Then Pilate, annoyed by what seemed to him truculent mystification, answered with the celebrated question: “What is truth?”

And without waiting for an answer, he rose to go out. The skeptical Roman had many times been present at the endless disputes of philosophers, and because he had heard so many contradictory metaphysical contentions and so many sophistical quibblings, had become convinced that truth did not exist, or if it did exist, could never be known by men. He did not dream for a moment that this obscure Jew who stood before him as a malefactor could tell him the truth. It was Pilate’s destiny on that one day of his life to contemplate the face of truth, supreme truth made man, and he could not see it. Living truth, the truth which could have made him a new man, was before him clothed with human flesh and rough garments, with buffeted face, and hands tied. But in his arrogance he did not guess what prodigious good fortune was his, a good fortune which millions of men have envied him after his death. If any one had told him that because of this one encounter, because to him was vouchsafed the overwhelming honor of having spoken to Jesus and having sent Him to the cross, his name would be known, although in infamy and malediction, through all the centuries and by all the human race, such a prophecy would have seemed to him like the frenzied ravings of a madman. Pilate was blind with an appalling and incurable blindness, but Christ on that very day was to pardon even him because the blind, even less than others, know what they do.

CLAUDIA PROCULA

Just as Pilate was preparing to go out and give his answer to the Jews, who were muttering restlessly and impatiently before the door, a servant sent by his wife came up to him, giving him this message: “Have thou nothing to do with that just man: for I have suffered many things this day in a dream because of him.”

No one in the four Gospels tells us what impression was made on the Procurator by this unexpected intercession from his wife. We know nothing of her except her name. According to the Gospel of Nicodemus her name was Claudia Procula, and if this name was really hers she may have belonged to the Gente Claudia, distinguished and powerful at Rome. We may thus suppose that she was by birth and connections of a higher social rank than her husband, and that Pilate, a mere freedman, may have owed to her and her influence in Rome his post in Judea.

If all this was true, certainly the request of Claudia Procula must have made some impression on Pilate, especially if he loved her; and that he loved her, at least as a man of his nature could love, seems proved by the fact that he had asked to take her with him into Asia. The Lex Oppia, although mitigated by a decree of the Senate in the consulship of Cethegus and Varro, forbade the pro-consuls to take their wives with them, and Pontius Pilate had a special permit from Tiberius allowing Claudia Procula to accompany him to Palestine.

The motives for this intercession, so briefly stated, are mysterious. The words of Matthew refer to a dream in which she had suffered because of Jesus: it is probable that she had heard people talking for some time of the new Prophet; perhaps she had seen Him, and found Him very different from the other Jews.
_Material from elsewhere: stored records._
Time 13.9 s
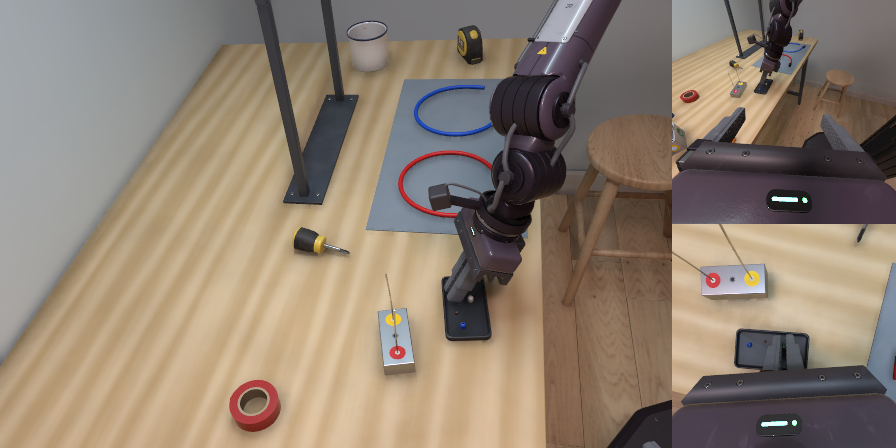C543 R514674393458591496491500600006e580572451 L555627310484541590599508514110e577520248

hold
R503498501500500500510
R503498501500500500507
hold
The fact that He was neither a vulgar demagogue nor a hypocritical Pharisee must have been pleasing to the imagination of a fanciful Roman woman. She did not understand the language spoken in Jerusalem, but some interpreter of the law courts might have repeated to her some of Jesus’ words, words which would have convinced her that He was not, as they said, a dangerous criminal.

In those days the Romans, especially Roman women, were beginning to feel the attraction of Oriental myths and cults, which gave more satisfaction to the longing for personal immortality than the old Latin religion, a cold, legal, businesslike exchange of sacrifices to obtain utilitarian and political ends. Many patrician women, even in Rome, had been initiated into the mysteries of Mithra, Osiris and of Isis, the Great Mother, and some showed a certain leaning towards Judaism. In that very reign of Tiberius many Jews living in Rome were exiled from the Capital because, according to Josephus, some of them had deceived a matron Fulvia—converted to Judaism—and Fulvia, as we see from a reference of Suetonius, was not the only one.

It is not impossible that Claudia Procula, living in Judea, had been curious to know more in detail about the religion of the people governed by her husband, and that, curious like all women about new things, she had tried to find out what new doctrines were being preached by the Galilean prophet of whom every one in Jerusalem was talking. It is certain that she had become convinced that Jesus was a “just man” and hence innocent. The dream of that night, the terrible dream—for she had “suffered many things” in it—had confirmed her in this conviction, and it is not surprising that relying on the influence which women have with their husbands, even if their husbands love them no longer, she sent this imploring message to Pilate.

It is enough for us that she called Him “That just man”—the man whom the Jews wished to assassinate. Together with the Centurion of Capernaum and with the Canaanite woman, Claudia Procula is the first pagan who believed in Christ, and the Greek Church has good reason to revere her as a Saint.